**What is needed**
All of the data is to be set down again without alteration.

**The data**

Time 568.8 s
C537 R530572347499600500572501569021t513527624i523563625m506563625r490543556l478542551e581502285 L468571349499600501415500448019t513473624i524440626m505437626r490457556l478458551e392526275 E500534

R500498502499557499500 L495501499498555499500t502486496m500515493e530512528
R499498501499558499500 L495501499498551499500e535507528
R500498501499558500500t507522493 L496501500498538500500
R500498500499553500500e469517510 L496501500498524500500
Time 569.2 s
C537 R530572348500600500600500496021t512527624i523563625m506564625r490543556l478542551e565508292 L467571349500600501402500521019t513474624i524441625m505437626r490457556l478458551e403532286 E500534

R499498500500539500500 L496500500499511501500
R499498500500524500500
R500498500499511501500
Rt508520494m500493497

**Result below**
Time 568.8 s
C537 R530572347499600500572501569021t513527624i523563625m506563625r490543556l478542551e581502285 L468571349499600501415500448019t513473624i524440626m505437626r490457556l478458551e392526275 E500534

R500498502499557499500 L495501499498555499500t502486496m500515493e530512528
R499498501499558499500 L495501499498551499500e535507528
R500498501499558500500t507522493 L496501500498538500500
R500498500499553500500e469517510 L496501500498524500500
Time 569.2 s
C537 R530572348500600500600500496021t512527624i523563625m506564625r490543556l478542551e565508292 L467571349500600501402500521019t513474624i524441625m505437626r490457556l478458551e403532286 E500534

R499498500500539500500 L496500500499511501500
R499498500500524500500
R500498500499511501500
Rt508520494m500493497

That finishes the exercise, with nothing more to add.